Czwarty raz w tym roku zielonogórscy strażacy wyjeżdżali do uszkodzonej rury gazowej. – To śmiertelnie niebezpieczna awaria. W każdej chwili może dojść do wybuchu albo podtrucia mieszkańców okolicy – ostrzega st. kpt. Ryszard Gura, rzecznik zielonogórskich strażaków.
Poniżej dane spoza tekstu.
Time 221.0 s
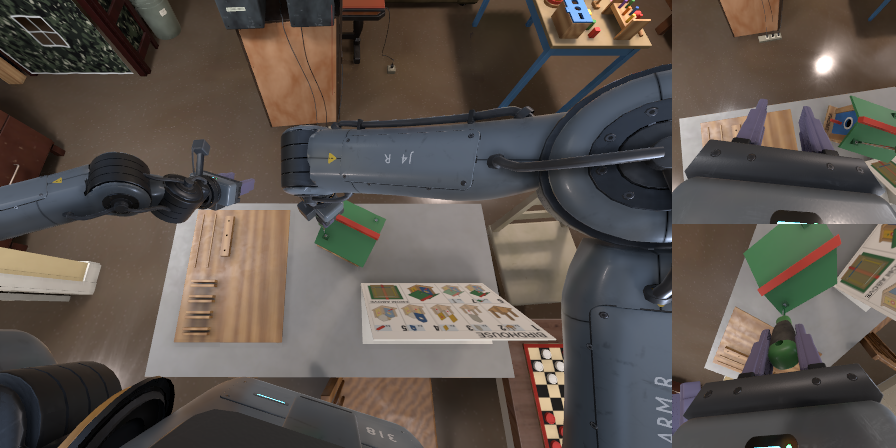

Około godz. 9.00 przez Zieloną Górę przejechało kilka wozów strażackich na sygnałach. Pędziły w kierunku Nowego Kisielina. – Doszło tam do uszkodzenia gazociągu średniego ciśnienia – informuje st. kpt. Ryszard Gura, rzecznik zielonogórskich strażaków. Wyciek gazu to śmiertelne niebezpieczeństwo.
Na miejscu okazało się, że na ul. Grabowej w Nowym Kisielinie łopata koparki uszkodziła rurę gazową średniego ciśnienia. Operator maszyny nie miał planów lub je zbagatelizował. – Przy tego typu pracach ziemnych operator powinien być zaznajomiony z planami – mówi st. kpt. Gura.
Na szczęście strażacy szybko opanowali wyciek gazu. Pęknięta rura została uszczelniona do czasu przyjazdu pogotowia gazowego. Dzięki szybkiej reakcji straży pożarnej, nie trzeba było ewakuować okolicznych mieszkańców. – Wyciek gazu to śmiertelne niebezpieczeństwo. W każdej chwili może dojść do wybuchu lub podtrucia mieszkańców – wyjaśnia st. kpt. Gura. Wybuch jest realny, bo z rury o średnicy 630 mm wydobywa się gaz pod ciśnieniem dwóch atmosfer.
Zielonogórscy strażacy przeszli szkolenie z zakresu radzenia sobie z gazowymi awariami. – Zwłaszcza, że to już czwarta taka nasza akcja w tym roku – mówi st. kpt. Gura. 12 maja doszło do uszkodzenia rury gazowej przy ul. Podgórnej. Gazociąg rozerwalna koparka, koparka również uszkodziła rurę gazowa przy zbiegu ulic Tylnej i Sikorskiego. Do zdarzenia doszło 8 maja. Konieczna była wtedy ewakuacja mieszkańców. 15 lutego podczas wykopów osuwająca ziemia rozszczelniła zawór gazowy koło stacji benzynowej przy ul. Łużyckiej.